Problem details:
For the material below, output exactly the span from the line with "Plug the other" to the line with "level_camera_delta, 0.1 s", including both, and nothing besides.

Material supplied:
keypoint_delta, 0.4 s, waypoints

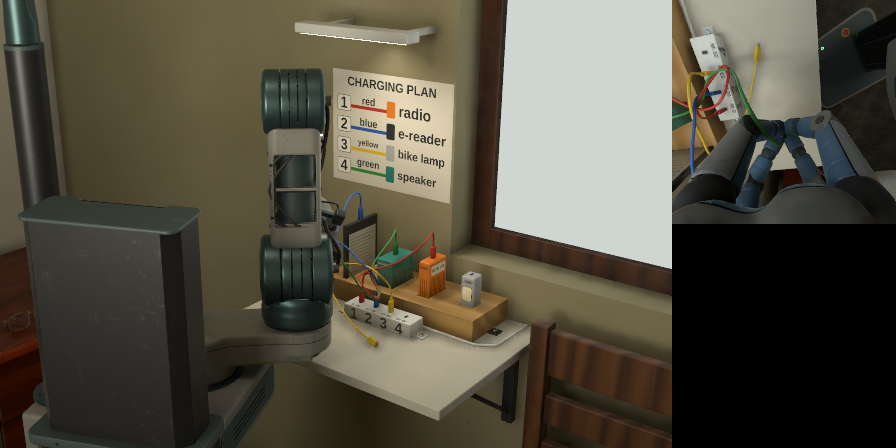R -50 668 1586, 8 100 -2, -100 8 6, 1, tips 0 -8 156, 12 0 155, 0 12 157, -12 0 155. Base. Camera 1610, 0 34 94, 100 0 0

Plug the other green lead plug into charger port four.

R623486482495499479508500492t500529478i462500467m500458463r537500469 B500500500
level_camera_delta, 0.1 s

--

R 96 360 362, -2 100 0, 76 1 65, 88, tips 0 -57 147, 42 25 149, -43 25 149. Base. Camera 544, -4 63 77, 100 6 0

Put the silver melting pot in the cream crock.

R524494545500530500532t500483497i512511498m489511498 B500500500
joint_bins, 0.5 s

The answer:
Plug the other green lead plug into charger port four.

R623486482495499479508500492t500529478i462500467m500458463r537500469 B500500500
level_camera_delta, 0.1 s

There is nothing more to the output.